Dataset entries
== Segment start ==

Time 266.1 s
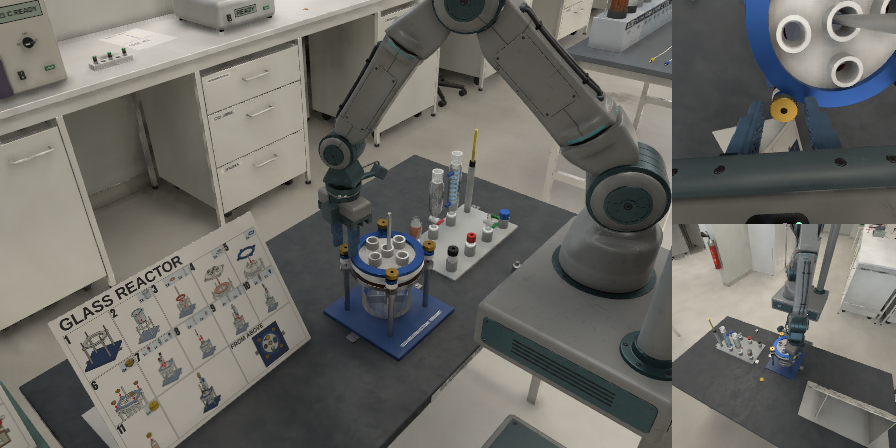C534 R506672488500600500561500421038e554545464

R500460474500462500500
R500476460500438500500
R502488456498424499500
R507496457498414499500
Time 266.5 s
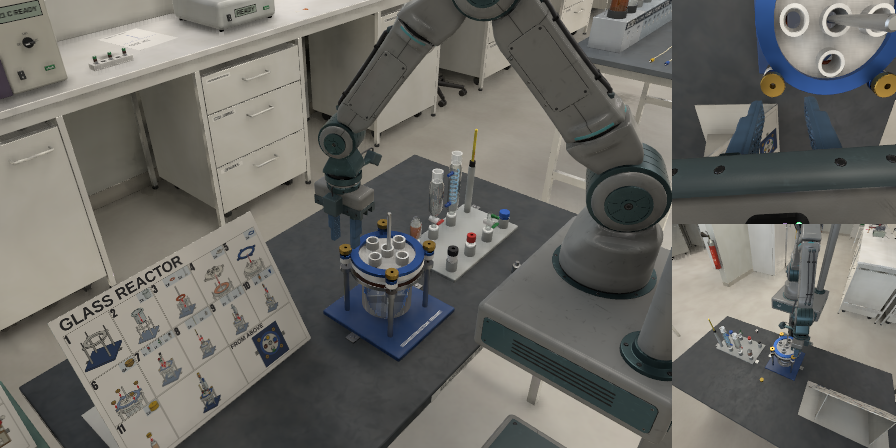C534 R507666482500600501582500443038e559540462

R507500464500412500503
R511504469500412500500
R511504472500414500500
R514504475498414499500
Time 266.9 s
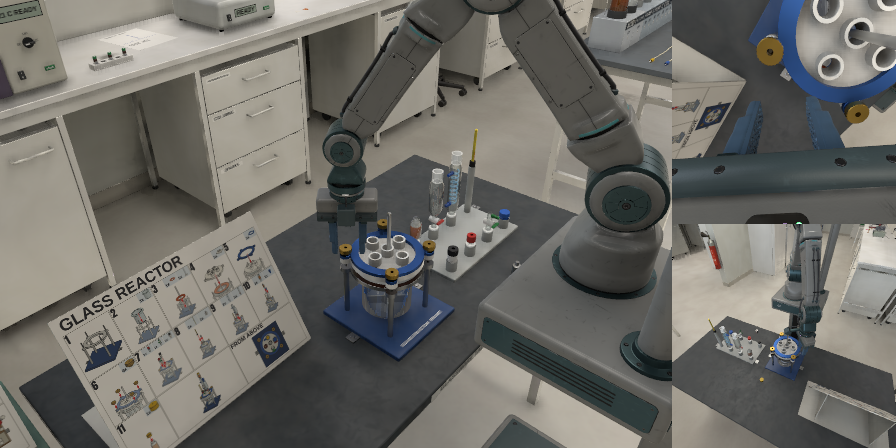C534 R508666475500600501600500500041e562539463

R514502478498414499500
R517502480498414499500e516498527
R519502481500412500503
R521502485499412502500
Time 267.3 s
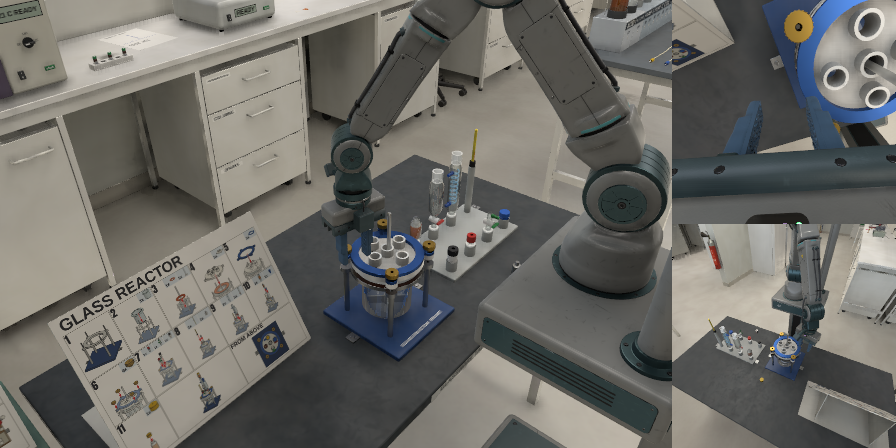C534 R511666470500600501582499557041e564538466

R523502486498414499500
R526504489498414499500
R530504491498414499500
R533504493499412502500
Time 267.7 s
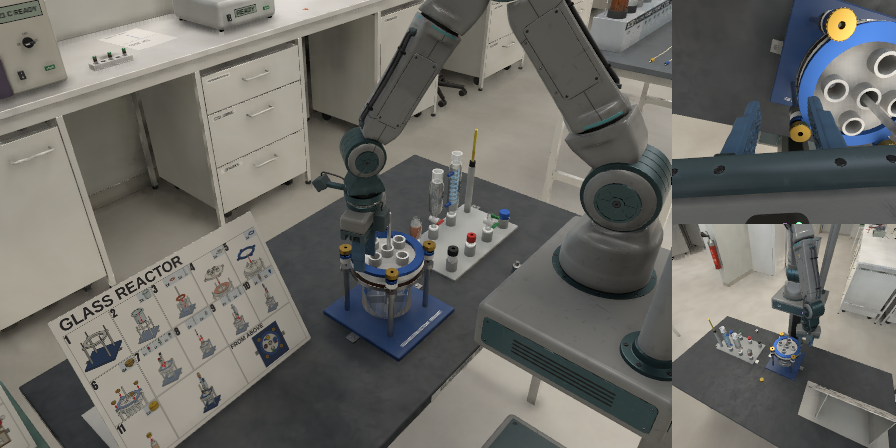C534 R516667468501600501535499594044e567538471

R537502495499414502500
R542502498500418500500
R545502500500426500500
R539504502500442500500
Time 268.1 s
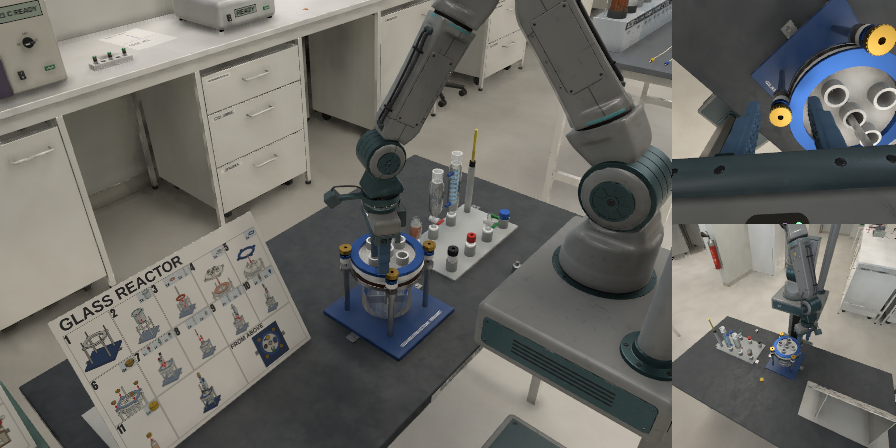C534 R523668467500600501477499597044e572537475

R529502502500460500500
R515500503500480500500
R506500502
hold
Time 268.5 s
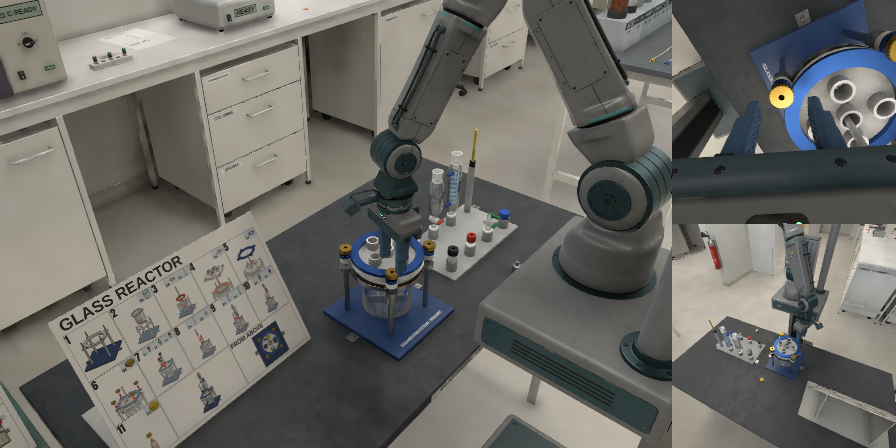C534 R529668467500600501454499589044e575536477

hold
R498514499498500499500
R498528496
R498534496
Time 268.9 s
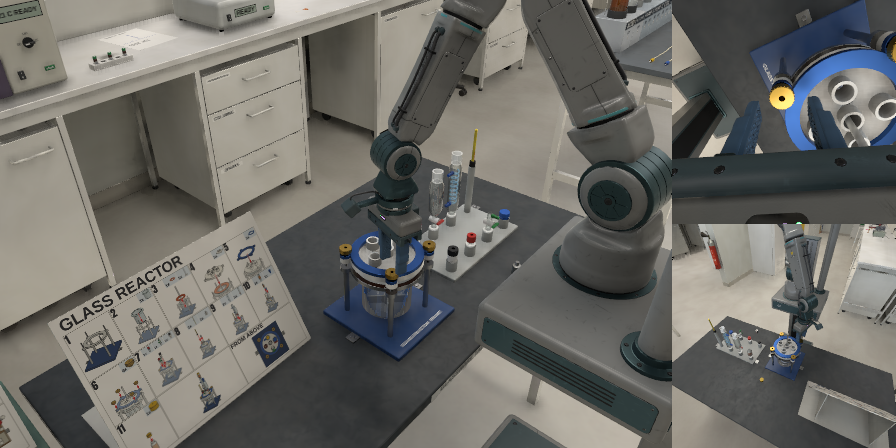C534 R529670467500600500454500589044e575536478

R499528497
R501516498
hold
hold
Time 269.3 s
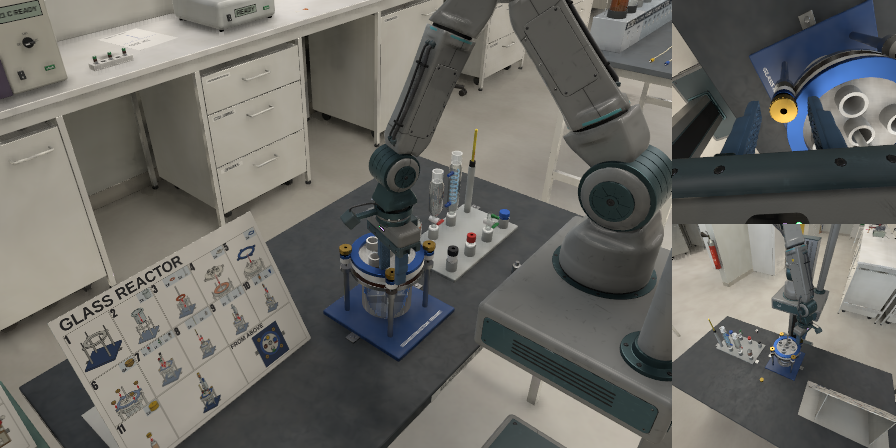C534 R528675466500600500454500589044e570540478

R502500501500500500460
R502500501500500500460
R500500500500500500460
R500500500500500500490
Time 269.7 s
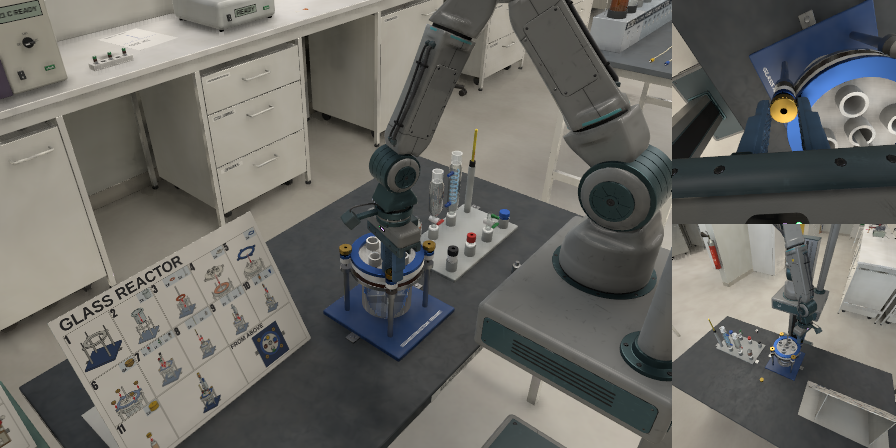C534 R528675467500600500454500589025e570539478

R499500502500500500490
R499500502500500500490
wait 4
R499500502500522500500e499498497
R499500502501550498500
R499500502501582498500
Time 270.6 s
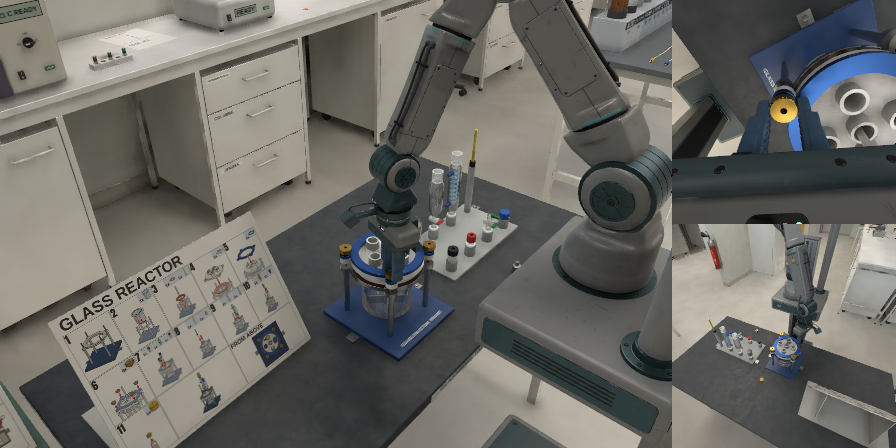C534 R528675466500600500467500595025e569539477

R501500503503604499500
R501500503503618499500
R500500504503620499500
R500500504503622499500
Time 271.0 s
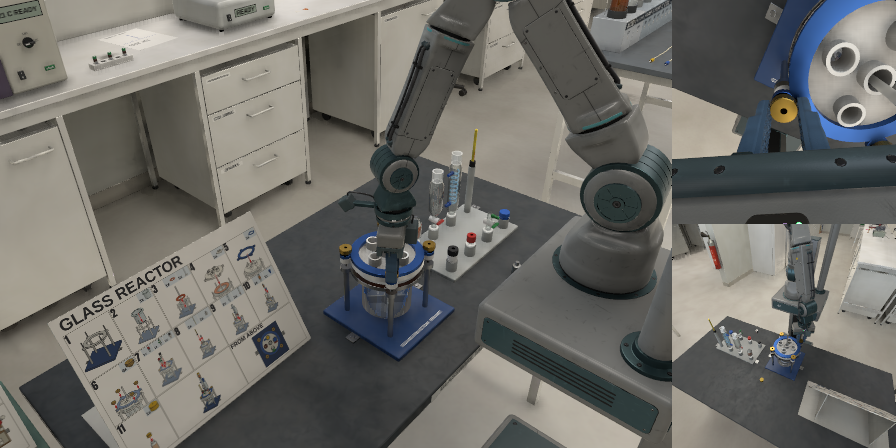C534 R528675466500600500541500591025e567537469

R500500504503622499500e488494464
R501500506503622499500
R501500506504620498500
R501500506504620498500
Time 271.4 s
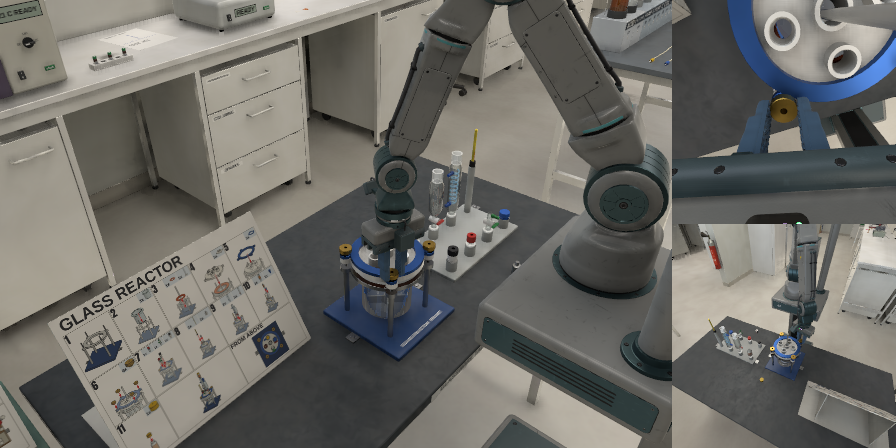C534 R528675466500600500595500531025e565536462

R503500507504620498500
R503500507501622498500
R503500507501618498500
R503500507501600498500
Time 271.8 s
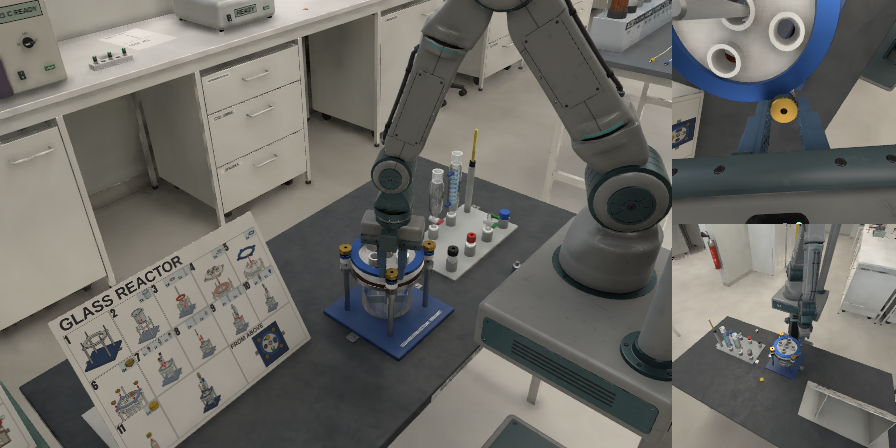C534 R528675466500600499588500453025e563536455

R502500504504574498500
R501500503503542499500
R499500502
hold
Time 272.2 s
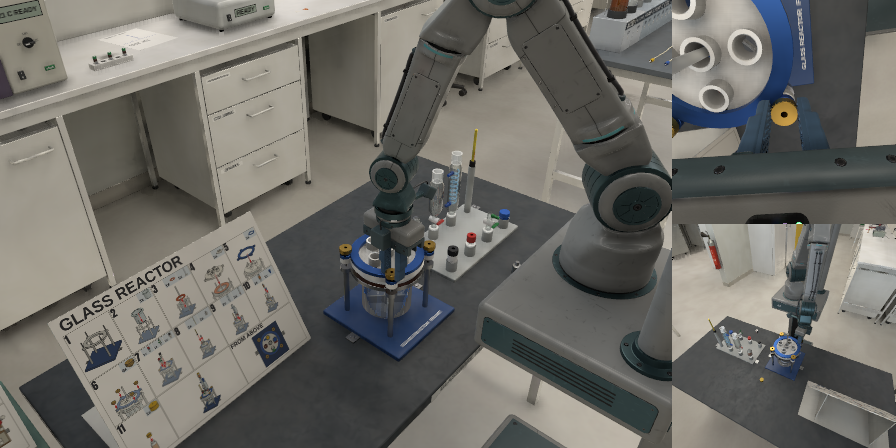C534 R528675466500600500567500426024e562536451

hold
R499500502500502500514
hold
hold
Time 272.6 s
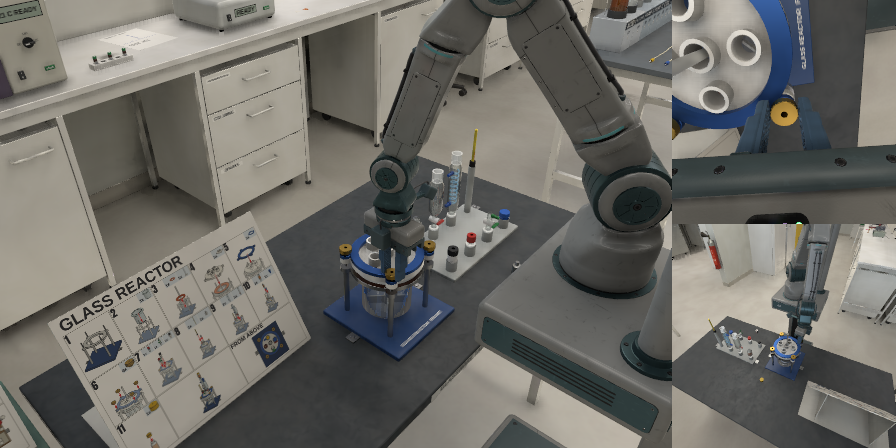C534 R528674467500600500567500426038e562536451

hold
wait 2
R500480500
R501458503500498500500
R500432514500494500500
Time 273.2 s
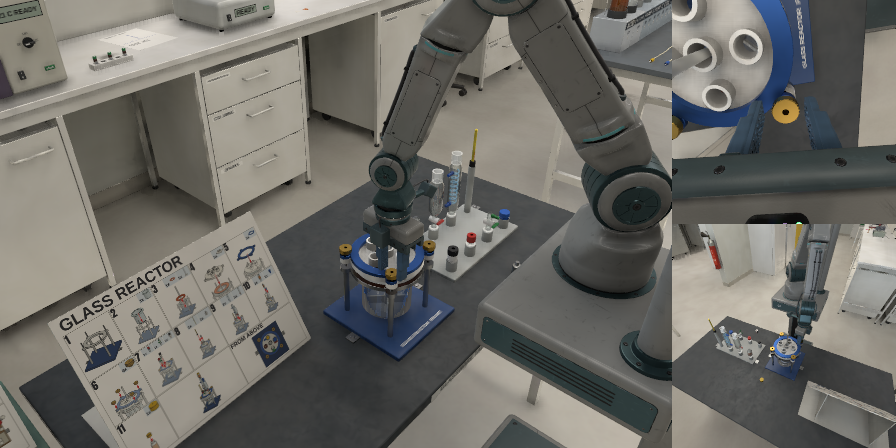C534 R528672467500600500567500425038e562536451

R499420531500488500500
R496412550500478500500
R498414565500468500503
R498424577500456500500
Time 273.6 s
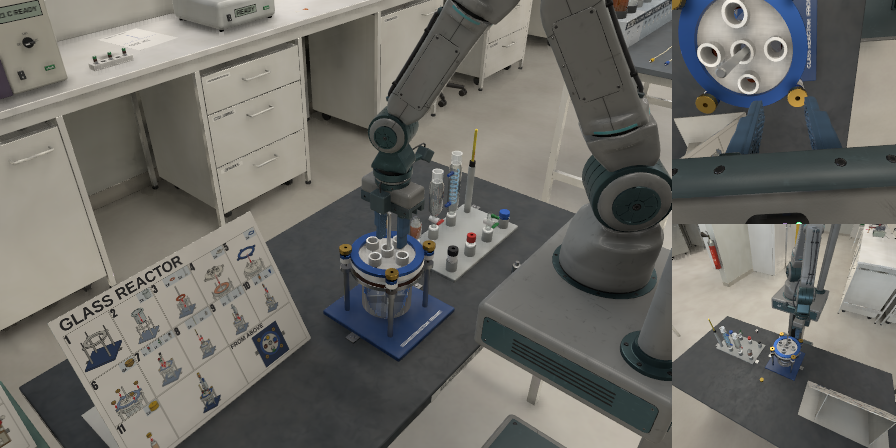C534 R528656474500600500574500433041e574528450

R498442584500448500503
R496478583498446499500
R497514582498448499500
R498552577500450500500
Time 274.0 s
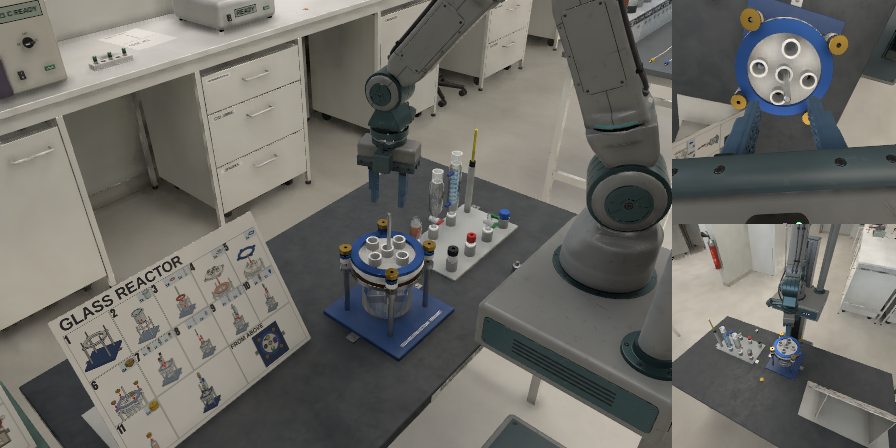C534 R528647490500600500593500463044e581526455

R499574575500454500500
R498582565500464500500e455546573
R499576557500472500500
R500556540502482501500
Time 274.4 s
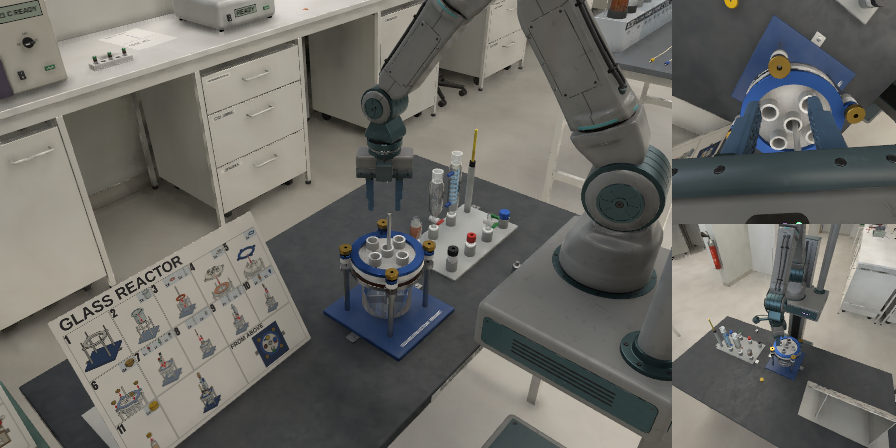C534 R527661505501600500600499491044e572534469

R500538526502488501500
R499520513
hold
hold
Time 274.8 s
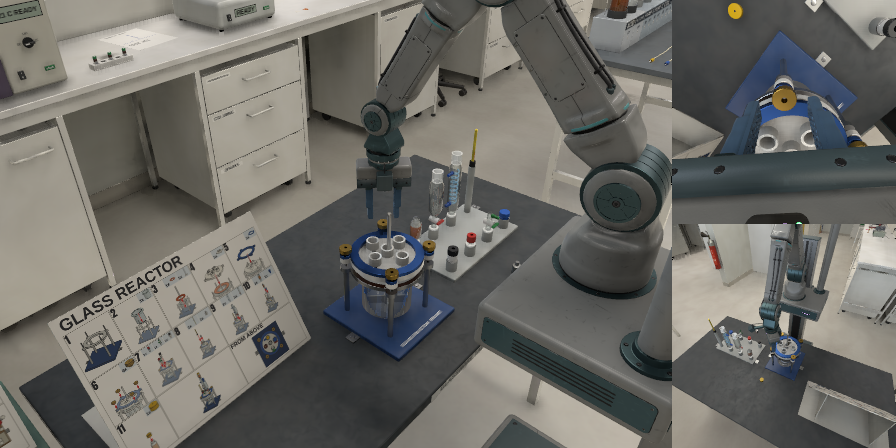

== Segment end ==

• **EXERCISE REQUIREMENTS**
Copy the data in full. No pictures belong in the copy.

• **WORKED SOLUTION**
Time 266.1 s
C534 R506672488500600500561500421038e554545464

R500460474500462500500
R500476460500438500500
R502488456498424499500
R507496457498414499500
Time 266.5 s
C534 R507666482500600501582500443038e559540462

R507500464500412500503
R511504469500412500500
R511504472500414500500
R514504475498414499500
Time 266.9 s
C534 R508666475500600501600500500041e562539463

R514502478498414499500
R517502480498414499500e516498527
R519502481500412500503
R521502485499412502500
Time 267.3 s
C534 R511666470500600501582499557041e564538466

R523502486498414499500
R526504489498414499500
R530504491498414499500
R533504493499412502500
Time 267.7 s
C534 R516667468501600501535499594044e567538471

R537502495499414502500
R542502498500418500500
R545502500500426500500
R539504502500442500500
Time 268.1 s
C534 R523668467500600501477499597044e572537475

R529502502500460500500
R515500503500480500500
R506500502
hold
Time 268.5 s
C534 R529668467500600501454499589044e575536477

hold
R498514499498500499500
R498528496
R498534496
Time 268.9 s
C534 R529670467500600500454500589044e575536478

R499528497
R501516498
hold
hold
Time 269.3 s
C534 R528675466500600500454500589044e570540478

R502500501500500500460
R502500501500500500460
R500500500500500500460
R500500500500500500490
Time 269.7 s
C534 R528675467500600500454500589025e570539478

R499500502500500500490
R499500502500500500490
wait 4
R499500502500522500500e499498497
R499500502501550498500
R499500502501582498500
Time 270.6 s
C534 R528675466500600500467500595025e569539477

R501500503503604499500
R501500503503618499500
R500500504503620499500
R500500504503622499500
Time 271.0 s
C534 R528675466500600500541500591025e567537469

R500500504503622499500e488494464
R501500506503622499500
R501500506504620498500
R501500506504620498500
Time 271.4 s
C534 R528675466500600500595500531025e565536462

R503500507504620498500
R503500507501622498500
R503500507501618498500
R503500507501600498500
Time 271.8 s
C534 R528675466500600499588500453025e563536455

R502500504504574498500
R501500503503542499500
R499500502
hold
Time 272.2 s
C534 R528675466500600500567500426024e562536451

hold
R499500502500502500514
hold
hold
Time 272.6 s
C534 R528674467500600500567500426038e562536451

hold
wait 2
R500480500
R501458503500498500500
R500432514500494500500
Time 273.2 s
C534 R528672467500600500567500425038e562536451

R499420531500488500500
R496412550500478500500
R498414565500468500503
R498424577500456500500
Time 273.6 s
C534 R528656474500600500574500433041e574528450

R498442584500448500503
R496478583498446499500
R497514582498448499500
R498552577500450500500
Time 274.0 s
C534 R528647490500600500593500463044e581526455

R499574575500454500500
R498582565500464500500e455546573
R499576557500472500500
R500556540502482501500
Time 274.4 s
C534 R527661505501600500600499491044e572534469

R500538526502488501500
R499520513
hold
hold
Time 274.8 s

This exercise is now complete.